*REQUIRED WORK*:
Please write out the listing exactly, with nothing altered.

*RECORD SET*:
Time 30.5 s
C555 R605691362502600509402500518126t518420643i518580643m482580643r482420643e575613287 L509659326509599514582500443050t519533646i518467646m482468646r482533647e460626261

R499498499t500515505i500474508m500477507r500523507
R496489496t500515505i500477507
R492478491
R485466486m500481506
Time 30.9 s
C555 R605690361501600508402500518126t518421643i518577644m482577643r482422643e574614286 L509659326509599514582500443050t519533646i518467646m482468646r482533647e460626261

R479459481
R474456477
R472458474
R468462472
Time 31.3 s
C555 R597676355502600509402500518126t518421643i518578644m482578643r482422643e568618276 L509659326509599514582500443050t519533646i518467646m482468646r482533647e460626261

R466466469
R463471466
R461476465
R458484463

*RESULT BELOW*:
Time 30.5 s
C555 R605691362502600509402500518126t518420643i518580643m482580643r482420643e575613287 L509659326509599514582500443050t519533646i518467646m482468646r482533647e460626261

R499498499t500515505i500474508m500477507r500523507
R496489496t500515505i500477507
R492478491
R485466486m500481506
Time 30.9 s
C555 R605690361501600508402500518126t518421643i518577644m482577643r482422643e574614286 L509659326509599514582500443050t519533646i518467646m482468646r482533647e460626261

R479459481
R474456477
R472458474
R468462472
Time 31.3 s
C555 R597676355502600509402500518126t518421643i518578644m482578643r482422643e568618276 L509659326509599514582500443050t519533646i518467646m482468646r482533647e460626261

R466466469
R463471466
R461476465
R458484463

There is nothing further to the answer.